Generalisation of the findings might be restricted by non-representative recruitment to the original trial or differential loss to follow-up. Women who chose to participate might have differed systematically from those who did not. Although we adjusted internally for socioeconomic status, rural participants might have been from more affluent groups who could afford to travel to the urban hospital for antenatal care.

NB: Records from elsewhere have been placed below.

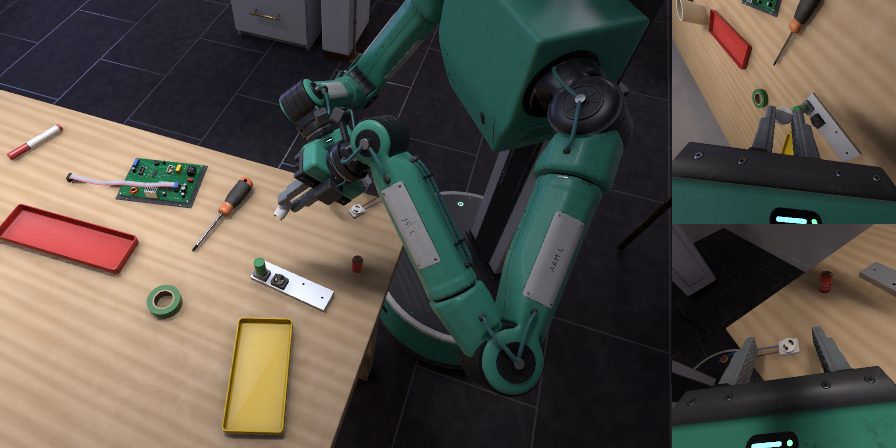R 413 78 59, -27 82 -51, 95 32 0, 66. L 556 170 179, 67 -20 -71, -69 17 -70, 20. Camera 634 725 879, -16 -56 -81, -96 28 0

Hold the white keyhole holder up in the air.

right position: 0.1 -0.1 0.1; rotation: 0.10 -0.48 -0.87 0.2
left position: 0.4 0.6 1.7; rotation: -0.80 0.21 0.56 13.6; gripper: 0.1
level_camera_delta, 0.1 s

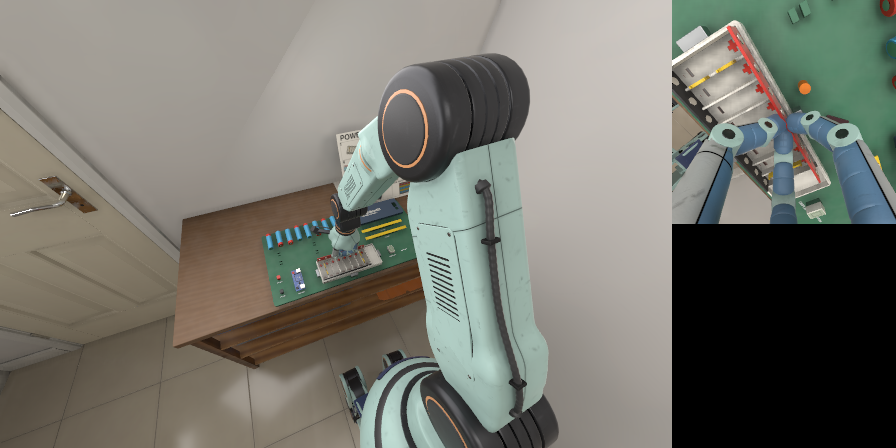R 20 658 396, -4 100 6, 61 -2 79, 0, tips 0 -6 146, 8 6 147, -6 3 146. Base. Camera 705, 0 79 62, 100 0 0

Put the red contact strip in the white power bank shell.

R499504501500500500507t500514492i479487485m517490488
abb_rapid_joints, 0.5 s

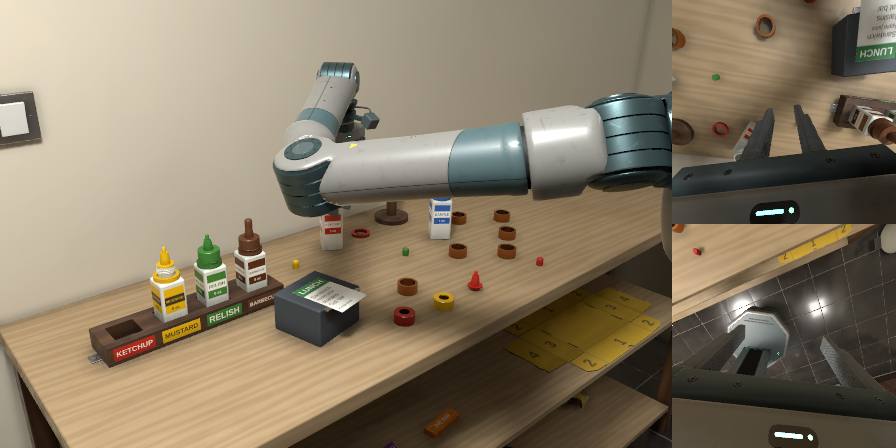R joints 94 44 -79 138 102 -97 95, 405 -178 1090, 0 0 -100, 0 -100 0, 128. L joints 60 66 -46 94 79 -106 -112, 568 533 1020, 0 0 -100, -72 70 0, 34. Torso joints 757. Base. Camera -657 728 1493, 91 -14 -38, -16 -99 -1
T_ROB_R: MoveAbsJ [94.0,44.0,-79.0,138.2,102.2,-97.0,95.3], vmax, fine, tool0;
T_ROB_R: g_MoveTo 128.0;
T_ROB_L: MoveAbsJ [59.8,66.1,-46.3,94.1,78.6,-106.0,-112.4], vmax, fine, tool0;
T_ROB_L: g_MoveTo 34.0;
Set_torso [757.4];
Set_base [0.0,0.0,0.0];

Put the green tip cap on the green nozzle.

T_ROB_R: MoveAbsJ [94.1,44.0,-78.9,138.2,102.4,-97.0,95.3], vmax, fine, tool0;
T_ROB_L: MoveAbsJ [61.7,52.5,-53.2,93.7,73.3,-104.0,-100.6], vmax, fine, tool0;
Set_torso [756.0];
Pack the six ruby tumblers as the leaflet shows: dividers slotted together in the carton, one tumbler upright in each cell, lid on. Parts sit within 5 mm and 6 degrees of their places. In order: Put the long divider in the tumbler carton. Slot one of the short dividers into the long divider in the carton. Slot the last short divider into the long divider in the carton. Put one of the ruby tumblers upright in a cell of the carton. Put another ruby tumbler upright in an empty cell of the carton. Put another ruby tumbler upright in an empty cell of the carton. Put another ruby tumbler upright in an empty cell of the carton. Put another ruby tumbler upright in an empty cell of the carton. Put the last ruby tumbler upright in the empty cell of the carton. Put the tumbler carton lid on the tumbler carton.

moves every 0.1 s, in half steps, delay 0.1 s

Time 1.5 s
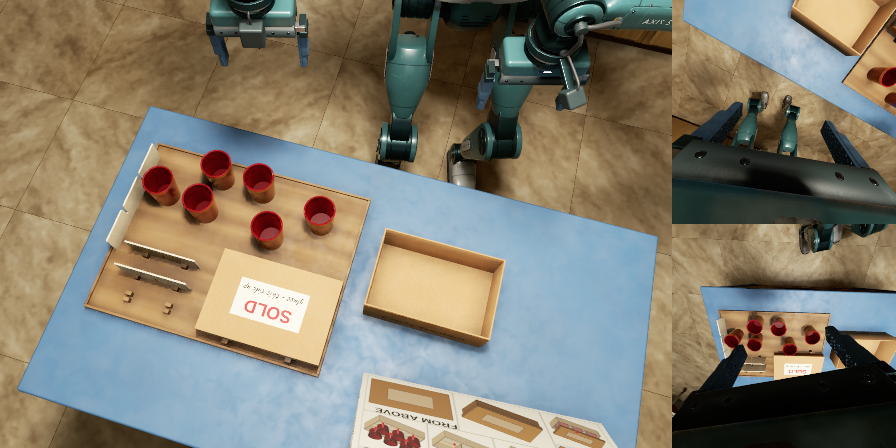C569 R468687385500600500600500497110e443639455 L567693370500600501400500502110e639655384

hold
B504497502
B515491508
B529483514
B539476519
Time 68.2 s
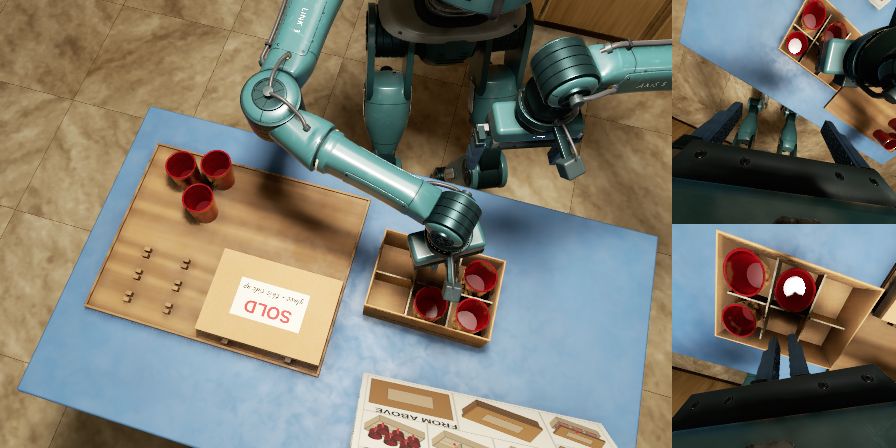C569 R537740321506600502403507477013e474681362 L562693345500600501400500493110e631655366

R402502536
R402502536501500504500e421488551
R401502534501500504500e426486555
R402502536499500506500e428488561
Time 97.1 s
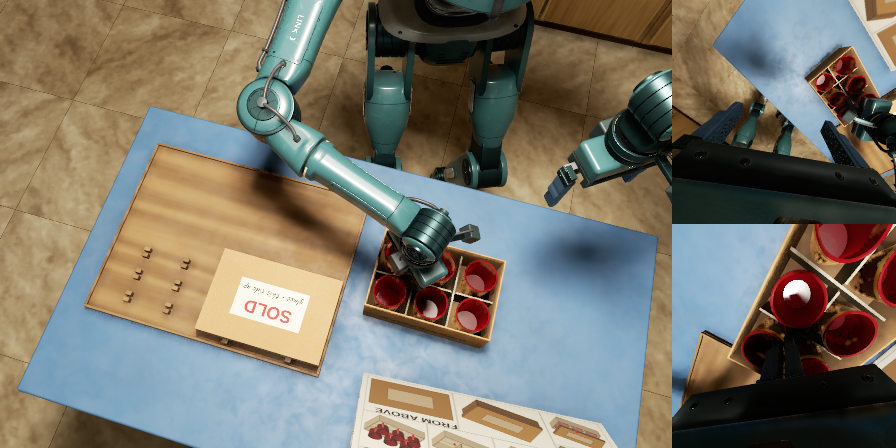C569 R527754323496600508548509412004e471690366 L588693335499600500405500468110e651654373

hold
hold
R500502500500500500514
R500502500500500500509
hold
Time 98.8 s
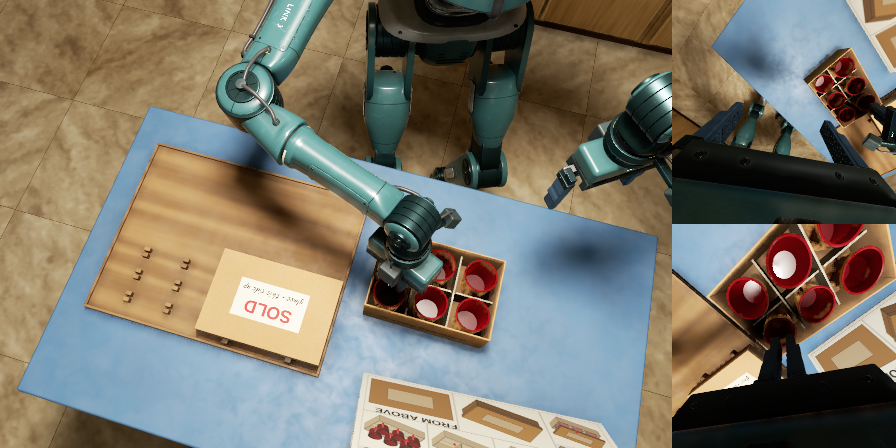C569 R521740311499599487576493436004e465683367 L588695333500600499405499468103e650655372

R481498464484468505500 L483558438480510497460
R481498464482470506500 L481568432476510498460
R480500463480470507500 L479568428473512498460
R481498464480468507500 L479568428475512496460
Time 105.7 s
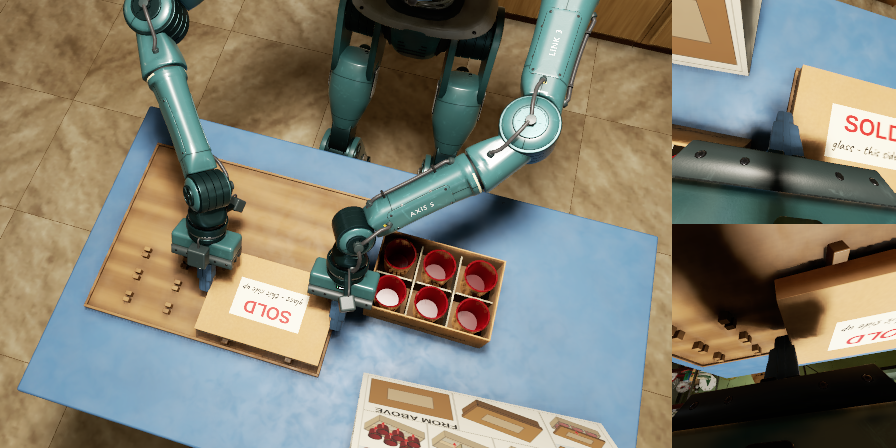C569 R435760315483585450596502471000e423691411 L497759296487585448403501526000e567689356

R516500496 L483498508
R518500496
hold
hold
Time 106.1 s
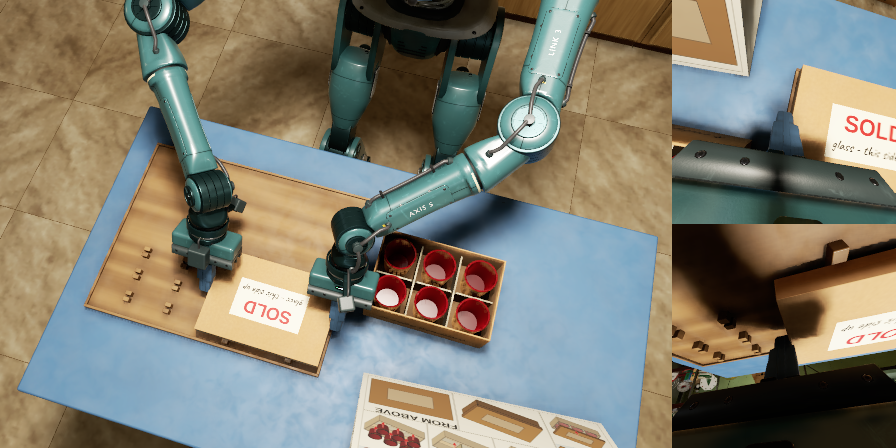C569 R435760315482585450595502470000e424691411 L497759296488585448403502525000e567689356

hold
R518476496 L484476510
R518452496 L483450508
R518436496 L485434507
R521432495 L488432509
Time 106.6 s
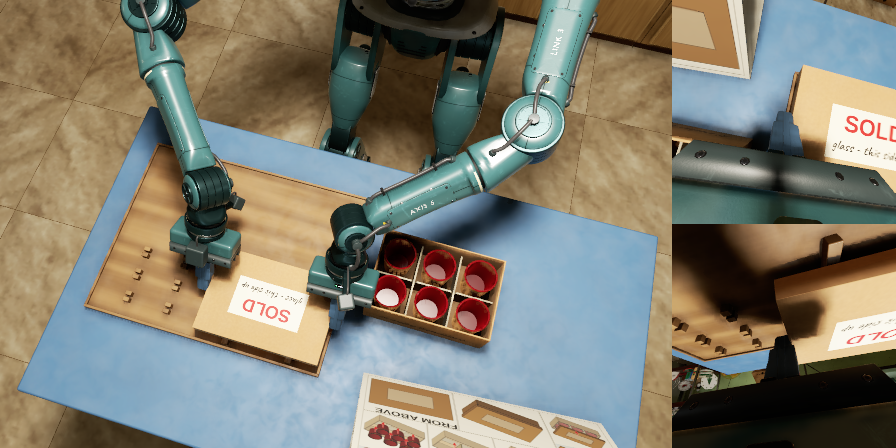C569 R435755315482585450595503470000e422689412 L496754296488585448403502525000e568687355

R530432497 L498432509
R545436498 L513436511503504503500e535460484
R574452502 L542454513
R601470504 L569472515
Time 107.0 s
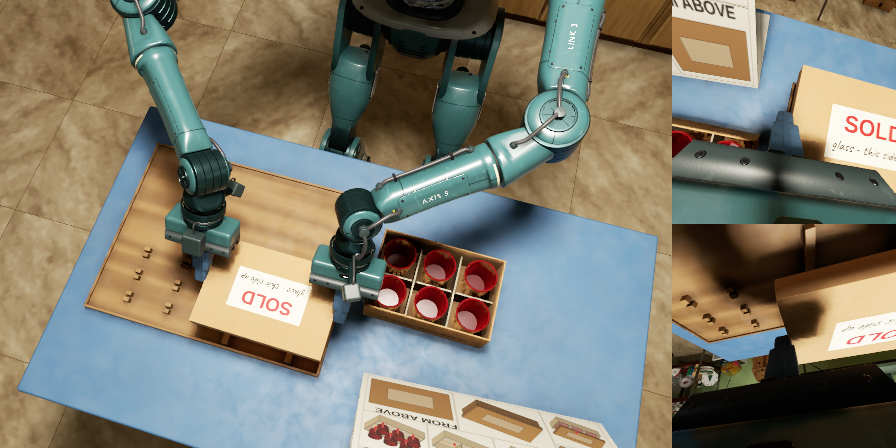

So far, meta-analyses have not resulted in a recommendation on the basis of benefits other than increased birthweight.16, 17, 18, 19, 20 Our supplements began at a minimum 12 weeks' gestation and we await the results of trials investigating periconceptional supplementation. Neither transgenerational nor current environmental influences are likely to be redressed over the course of two trimesters of micronutrient supplementation, but the birthweight advantage might have longer-term health effects. For example, the slower growth of children born in the intervention group compared with children in the control group might be associated with physiological differences that might affect later non-communicable disease. Further research will undoubtedly add to our understanding of gene–environment interactions, but needs to be augmented by cohort follow-up.